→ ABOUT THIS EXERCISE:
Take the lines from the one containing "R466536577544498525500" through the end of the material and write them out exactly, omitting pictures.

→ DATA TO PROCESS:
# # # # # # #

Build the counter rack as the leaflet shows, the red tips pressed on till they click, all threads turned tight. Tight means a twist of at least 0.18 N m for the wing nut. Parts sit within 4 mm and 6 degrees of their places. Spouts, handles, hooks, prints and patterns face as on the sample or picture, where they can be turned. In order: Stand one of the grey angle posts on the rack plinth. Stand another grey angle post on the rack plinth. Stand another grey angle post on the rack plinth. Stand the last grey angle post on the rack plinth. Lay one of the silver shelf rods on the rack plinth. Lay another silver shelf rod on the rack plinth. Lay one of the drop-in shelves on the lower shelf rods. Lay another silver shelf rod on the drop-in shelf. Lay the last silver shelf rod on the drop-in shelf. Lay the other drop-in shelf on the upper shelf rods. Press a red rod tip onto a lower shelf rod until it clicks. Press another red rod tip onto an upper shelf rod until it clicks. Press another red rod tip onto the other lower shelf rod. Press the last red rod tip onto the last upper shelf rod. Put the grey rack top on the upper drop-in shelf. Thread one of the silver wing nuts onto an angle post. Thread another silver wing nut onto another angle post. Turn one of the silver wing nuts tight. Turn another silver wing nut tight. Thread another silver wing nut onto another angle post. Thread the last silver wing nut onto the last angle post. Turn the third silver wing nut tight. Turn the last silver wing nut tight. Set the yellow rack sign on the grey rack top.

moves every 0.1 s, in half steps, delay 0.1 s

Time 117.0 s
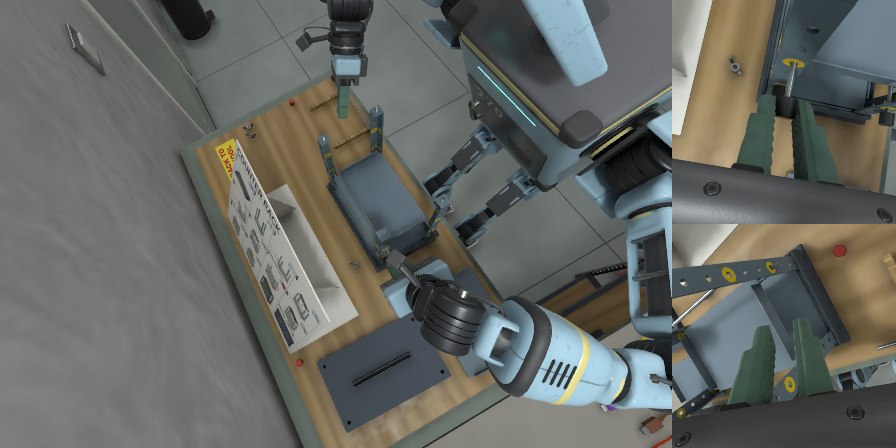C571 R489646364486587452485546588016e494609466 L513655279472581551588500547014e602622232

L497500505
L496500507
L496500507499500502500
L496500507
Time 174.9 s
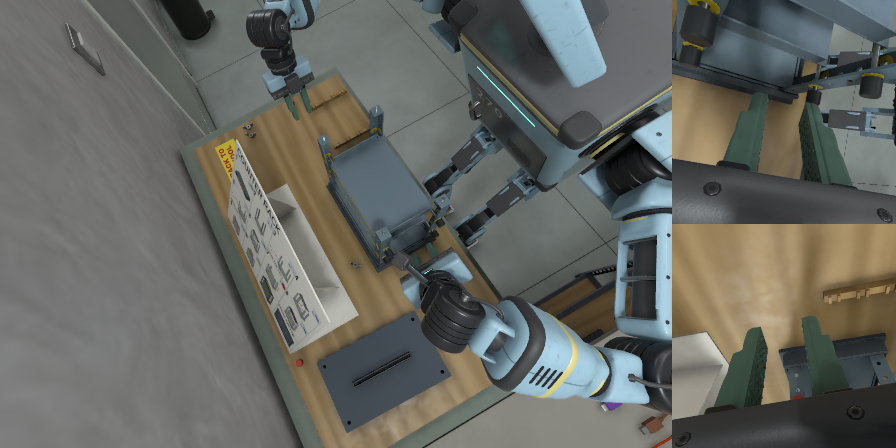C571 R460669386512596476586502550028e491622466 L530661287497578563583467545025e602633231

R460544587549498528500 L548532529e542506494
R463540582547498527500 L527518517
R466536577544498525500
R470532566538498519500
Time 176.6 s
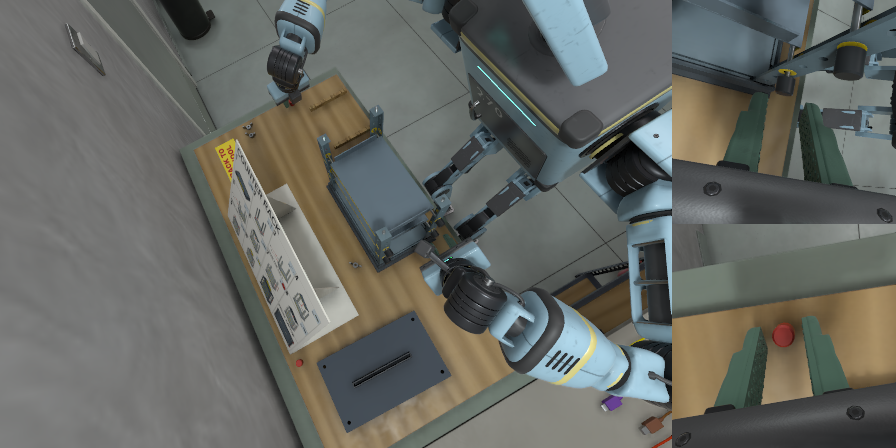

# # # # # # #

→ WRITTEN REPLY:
R466536577544498525500
R470532566538498519500
Time 176.6 s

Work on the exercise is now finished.